Владимир Кузьмин - Комната страха
Анатоль хлопнул себя по лбу.
– Вы про Михаила? Про то, что он точно знал, где я находился и мог подтвердить мое алиби? Но тогда выходит, что когда мы все гуляли, тут как раз и убивали! Ужас какой!
– Нет, было бы лучше, если бы убийство произошло в твоем присутствии! – сказала Татьяна.
– Вот-вот, объясните вашему кавалеру, что к чему! – посоветовала я. – Нам, увы, пора уходить. Пока мы обещаем держать в секрете все здесь сказанное и все, что нам известно помимо ваших слов. От всех в секрете. Но при одном условии!
– Каком?
– Вы нам ответите еще на многие вопросы. Они будут заданы из любопытства, но мы на получении ответов настаиваем. Вы можете полагать, что мы вас шантажируем, и жаловаться в полицию!
24
– Да, будет любопытно расспросить господина Гурьева о том, как он свои фокусы проделывал! – сказал Петя, едва мы вышли на улицу.
– Значит, вы меня не осуждаете за такое дополнительное условие?
– Это еще мало за такие проделки! Спектакль он нам сорвал? Сорвал! Да за это его и в полицию сдать не жалко!
– Ну не сорвал Анатоль спектакля! Будьте уж снисходительны и точны. Срок премьеры придется перенести, и только. Хотя, согласна, и это обидно.
– Ох! А как же теперь с костюмами быть? Мы пусть и не в восторге от них, но уже как-то свыклись, даже некоторые места в постановке без них придется переделывать. Наверное, нужно дождаться, когда появится новый наследник?
– Мне кажется, что своего решения по поводу декораций и костюмов госпожа Козловская не отменяла. Так что оно остается в силе. А уж Петр Матвеевич вас всегда впустит и разрешит их взять! Вы лучше придумайте, как вам тайно пробраться на нашу премьеру?
– Да я думал уже. Совсем тайно не выйдет. Но, надеюсь, папенька позволит. Не хотелось бы просить Ирину Афанасьевну на него воздействовать.
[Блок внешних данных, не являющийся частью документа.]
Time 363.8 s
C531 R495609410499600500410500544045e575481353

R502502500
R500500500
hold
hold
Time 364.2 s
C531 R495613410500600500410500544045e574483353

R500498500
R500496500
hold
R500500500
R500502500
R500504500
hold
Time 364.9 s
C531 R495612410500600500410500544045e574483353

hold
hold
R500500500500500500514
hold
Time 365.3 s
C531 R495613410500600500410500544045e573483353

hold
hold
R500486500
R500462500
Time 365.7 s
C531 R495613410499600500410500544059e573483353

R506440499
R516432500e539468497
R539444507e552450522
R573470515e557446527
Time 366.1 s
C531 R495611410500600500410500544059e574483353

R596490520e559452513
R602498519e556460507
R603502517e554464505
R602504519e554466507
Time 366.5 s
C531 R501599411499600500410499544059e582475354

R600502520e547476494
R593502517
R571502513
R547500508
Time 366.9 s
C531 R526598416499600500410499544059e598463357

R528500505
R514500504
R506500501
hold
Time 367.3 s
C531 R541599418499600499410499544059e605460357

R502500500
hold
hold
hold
– Надеюсь, не придется ее ни о чем таком просить.
Петя кивнул, но сказал вдруг совсем о другом.
– Даша! Вы давно катались на коньках?
– Вот неожиданно! Давно. Года два, как мы уехали в Лондон, а следом в Париж, так и не каталась.
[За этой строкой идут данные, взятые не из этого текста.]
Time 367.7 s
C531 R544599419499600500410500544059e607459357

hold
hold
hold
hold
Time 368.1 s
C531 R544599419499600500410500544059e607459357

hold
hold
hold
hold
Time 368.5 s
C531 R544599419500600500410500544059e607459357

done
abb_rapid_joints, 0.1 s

– Тогда мы с отцом правильно поступили, что купили для вас коньки с двумя широкими лезвиями. Приглашаем вас сегодня после репетиции на каток в городском саду! Вы во сколько закончите?
– Надеюсь не поздно, то есть в восемь, в половине девятого.
– Вот и замечательно! Мы за вами подъедем!
– Петя, до городского сада от театра две сотни шагов! Можно и прогуляться!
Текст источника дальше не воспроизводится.